🤖 AI Summary
Human pose estimation faces a fundamental trade-off among accuracy, efficiency, and uncertainty quantification (UQ): regression-based methods suffer from weak UQ due to restrictive distributional assumptions, while heatmap-based approaches offer flexible modeling at the cost of high computational overhead. This paper proposes Continuous Flow Residual Estimation (CFRE), the first method to embed Continuous Normalizing Flows (CNFs) into a regression framework. CFRE employs neural ordinary differential equations (neural ODEs) to dynamically model output distributions via residual flows, eliminating dependence on heatmap decoding and fixed parametric distribution assumptions. It enables differentiable uncertainty calibration and achieves a 37% reduction in Expected Calibration Error (ECE) on both 2D and 3D pose estimation benchmarks. Moreover, CFRE attains significantly improved localization accuracy while maintaining inference speed comparable to lightweight regression models—substantially outperforming heatmap-based baselines.
📝 Abstract
Human Pose Estimation (HPE) is increasingly important for applications like virtual reality and motion analysis, yet current methods struggle with balancing accuracy, computational efficiency, and reliable uncertainty quantification (UQ).

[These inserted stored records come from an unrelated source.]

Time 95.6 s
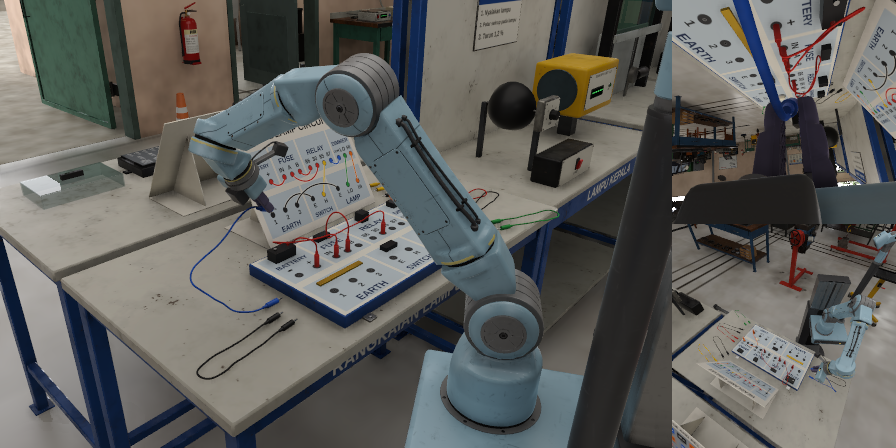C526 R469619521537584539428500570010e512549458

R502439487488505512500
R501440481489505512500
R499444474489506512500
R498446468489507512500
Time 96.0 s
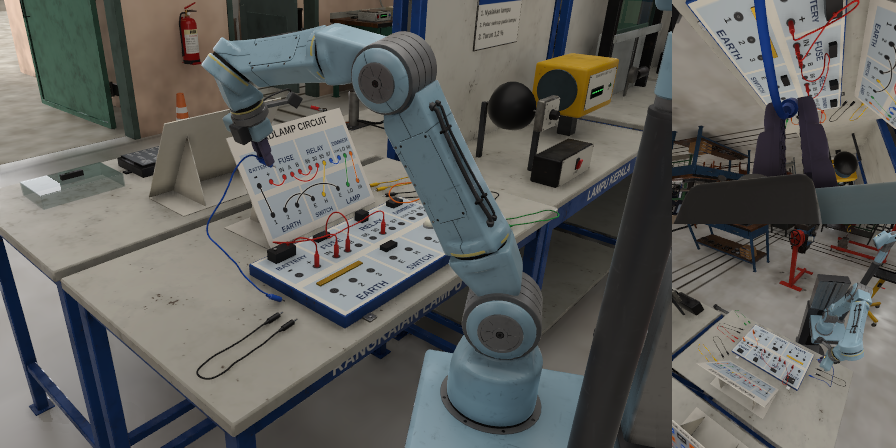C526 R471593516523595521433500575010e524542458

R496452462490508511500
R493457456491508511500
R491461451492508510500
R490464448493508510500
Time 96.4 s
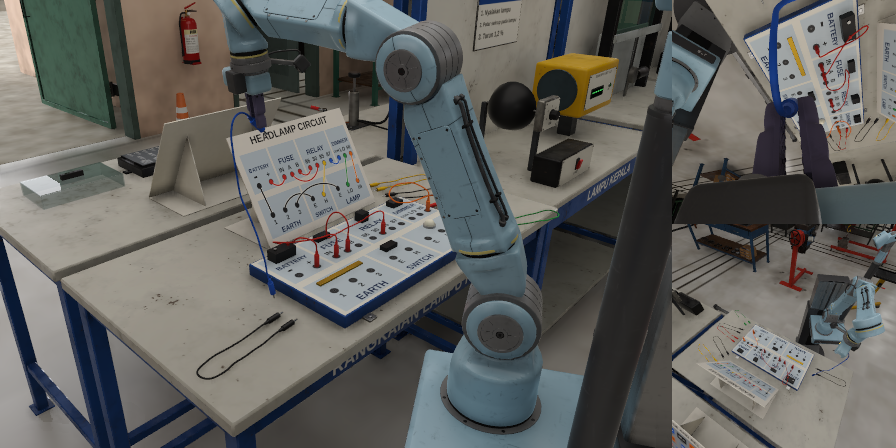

Traditional regression-based methods assume fixed distributions, which might lead to poor UQ. Heatmap-based methods effectively model the output distribution using likelihood heatmaps, however, they demand significant resources. To address this, we propose Continuous Flow Residual Estimation (CFRE), an integration of Continuous Normalizing Flows (CNFs) into regression-based models, which allows for dynamic distribution adaptation. Through extensive experiments, we show that CFRE leads to better accuracy and uncertainty quantification with retained computational efficiency on both 2D and 3D human pose estimation tasks.